Maria has a Doctorate of Education and over 20 years of experience teaching psychology and math related courses at the university level.

The Jefferson Method of Apportionment is just one of many different methods of apportionment. In this lesson, we will review the Jefferson Method using examples to solidify the concepts.

Jefferson's Method

Congratulations! You have been elected president of the United States of America! As your first act in office, you have decided to help middle school students all over the U.S. by consolidating the states into just three, easy to remember states. No more memorizing 50 states and capitals. You have, aptly, named these new states Stars, White Stripe, and Red Stripe (the stars and stripes, for short).

Well, these new states need to have representation in your Congress. You've decided to use the Jefferson Method of Apportionment to assign seats to each state. This method of apportionment was used by the U.S. Congress from 1790 to 1840.

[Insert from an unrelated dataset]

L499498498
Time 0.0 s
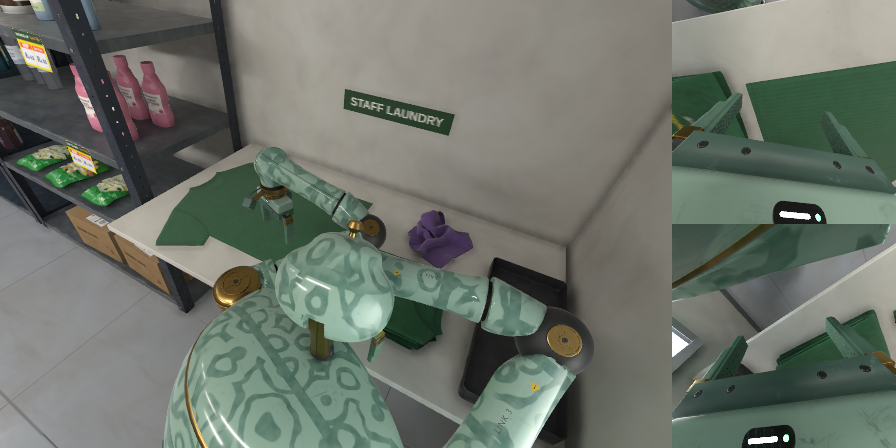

But, how do you do that? To understand the Jefferson Method of Apportionment, you must first understand that apportionment is dividing, or portioning, the total number of voting seats in a body of government between entities. So, what we are doing is deciding how many votes each state will have.

In Jefferson's Method of Apportionment, each state is assigned a lower quota of seats. If the lower quota equals the total to be assigned, you are finished. But, if the lower quota does not match the seats to be assigned, you must modify the standard divisor until the modified quotas for the states does equal the total to be assigned. I may have just mentioned some terms that you may not be familiar with. Let's define those now.

Definitions and Calculations

In Jefferson's Method, we first have to find the lower quota. To do this, we start at the very beginning with determining a standard divisor by dividing the total population by the number of seats to assign. For example, if the total population is 1,200, the number of seats is 12, then the standard Divisor = 1,200 / 12 = 100.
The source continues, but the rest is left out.